KarlGoldmark

The Strad Issue: January 2013
Description: Honest, colourful performances that sometimes underplay the music’s drama
Musicians: Thomas Albertus Irnberger (violin) Pavel Kašpar (piano) Israel Chamber Orchestra/Doron Salomon
Composer: Goldmark

Goldmark’s Violin Concerto may have suffered from neglect of late, but performances on record include some fine playing, as in Arnold Rosé’s breathtaking fragment of the first movement, and a blistering rendition by Peter Rybar. The work is full of passionate yearning, and its delicate gestures are well captured here by Irnberger, a former pupil of Ivry Gitlis, and his colleagues.

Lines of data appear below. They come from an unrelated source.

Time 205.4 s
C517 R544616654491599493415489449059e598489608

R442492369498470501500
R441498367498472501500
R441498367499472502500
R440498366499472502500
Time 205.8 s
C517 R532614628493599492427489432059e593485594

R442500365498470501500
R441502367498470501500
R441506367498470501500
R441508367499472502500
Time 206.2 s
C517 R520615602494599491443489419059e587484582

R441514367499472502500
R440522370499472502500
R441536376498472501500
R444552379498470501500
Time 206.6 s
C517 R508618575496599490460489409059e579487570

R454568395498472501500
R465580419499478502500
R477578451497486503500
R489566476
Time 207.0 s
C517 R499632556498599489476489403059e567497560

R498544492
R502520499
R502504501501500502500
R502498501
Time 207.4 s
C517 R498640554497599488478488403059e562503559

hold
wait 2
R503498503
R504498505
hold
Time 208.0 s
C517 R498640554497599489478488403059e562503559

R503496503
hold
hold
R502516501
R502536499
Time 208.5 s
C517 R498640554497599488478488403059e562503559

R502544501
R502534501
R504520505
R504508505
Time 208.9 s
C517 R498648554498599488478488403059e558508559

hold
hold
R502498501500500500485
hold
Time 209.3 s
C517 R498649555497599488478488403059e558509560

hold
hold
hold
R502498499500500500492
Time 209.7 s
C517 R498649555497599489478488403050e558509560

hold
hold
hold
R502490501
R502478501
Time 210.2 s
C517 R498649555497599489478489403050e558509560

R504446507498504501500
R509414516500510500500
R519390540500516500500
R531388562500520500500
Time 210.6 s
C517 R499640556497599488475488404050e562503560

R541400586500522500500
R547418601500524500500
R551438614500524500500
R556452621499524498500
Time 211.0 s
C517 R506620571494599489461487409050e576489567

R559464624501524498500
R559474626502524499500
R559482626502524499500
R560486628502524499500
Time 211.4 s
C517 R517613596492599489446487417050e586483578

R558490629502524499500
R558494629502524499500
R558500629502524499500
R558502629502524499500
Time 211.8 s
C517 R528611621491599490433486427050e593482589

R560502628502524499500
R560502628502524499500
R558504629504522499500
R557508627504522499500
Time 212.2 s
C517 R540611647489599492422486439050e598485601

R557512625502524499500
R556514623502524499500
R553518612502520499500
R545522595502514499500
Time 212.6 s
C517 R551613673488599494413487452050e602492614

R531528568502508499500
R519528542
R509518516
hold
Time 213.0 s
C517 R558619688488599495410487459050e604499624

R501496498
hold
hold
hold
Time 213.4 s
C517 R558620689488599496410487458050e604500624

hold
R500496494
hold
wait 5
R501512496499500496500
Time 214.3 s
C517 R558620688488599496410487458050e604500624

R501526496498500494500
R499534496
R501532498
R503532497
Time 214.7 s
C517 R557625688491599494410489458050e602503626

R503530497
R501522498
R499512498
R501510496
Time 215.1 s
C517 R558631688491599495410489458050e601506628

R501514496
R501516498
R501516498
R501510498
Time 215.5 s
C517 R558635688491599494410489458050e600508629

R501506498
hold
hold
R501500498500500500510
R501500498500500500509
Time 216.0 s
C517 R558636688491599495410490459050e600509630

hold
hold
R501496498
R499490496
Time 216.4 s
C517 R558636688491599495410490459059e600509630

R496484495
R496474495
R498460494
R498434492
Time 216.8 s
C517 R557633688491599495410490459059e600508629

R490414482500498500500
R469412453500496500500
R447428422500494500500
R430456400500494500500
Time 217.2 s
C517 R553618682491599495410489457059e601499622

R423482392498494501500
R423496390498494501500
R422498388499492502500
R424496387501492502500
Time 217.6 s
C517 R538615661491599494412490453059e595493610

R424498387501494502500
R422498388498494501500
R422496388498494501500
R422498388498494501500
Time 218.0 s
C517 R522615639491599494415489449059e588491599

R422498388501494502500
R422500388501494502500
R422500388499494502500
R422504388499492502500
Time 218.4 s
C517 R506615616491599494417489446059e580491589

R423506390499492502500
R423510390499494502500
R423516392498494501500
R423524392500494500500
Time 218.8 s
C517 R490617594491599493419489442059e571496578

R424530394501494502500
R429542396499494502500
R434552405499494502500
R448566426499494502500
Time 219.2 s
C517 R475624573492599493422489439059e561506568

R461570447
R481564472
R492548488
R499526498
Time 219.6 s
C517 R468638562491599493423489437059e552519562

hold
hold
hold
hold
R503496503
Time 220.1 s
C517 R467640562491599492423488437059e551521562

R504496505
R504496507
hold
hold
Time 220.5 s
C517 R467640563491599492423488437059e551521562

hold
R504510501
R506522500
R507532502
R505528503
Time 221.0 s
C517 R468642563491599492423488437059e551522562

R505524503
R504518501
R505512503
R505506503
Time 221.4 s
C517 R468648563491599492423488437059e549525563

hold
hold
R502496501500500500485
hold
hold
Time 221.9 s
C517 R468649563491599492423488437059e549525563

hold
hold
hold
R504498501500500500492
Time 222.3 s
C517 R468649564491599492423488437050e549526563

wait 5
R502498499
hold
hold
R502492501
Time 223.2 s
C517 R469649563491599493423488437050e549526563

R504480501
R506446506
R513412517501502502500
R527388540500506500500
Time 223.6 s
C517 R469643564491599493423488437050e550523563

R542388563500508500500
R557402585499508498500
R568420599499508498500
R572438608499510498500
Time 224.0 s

The slow movement is particularly fine, as is the opening of the finale. I do feel, however, that the heroic and at times stark drama of the first movement is underplayed – it’s all much too beautiful – and this rather misses the point. The Violin Sonata has similar virtues and shortcomings. Irnberger captures the otherworldly element of Goldmark’s writing very well in the first movement, and there is some lively playing in the finale, but the middle movement rather lacks purpose.

Overall, he plays with a wonderful sense of colour and an engaging honesty, although his G-string vibrato can be a bit crude and I would have preferred more fire even at the expense of tonal beauty. Gramola’s rather distant (if immaculate) engineering hardly helps here – but, overall, the disc is worthy and contains some lovely playing.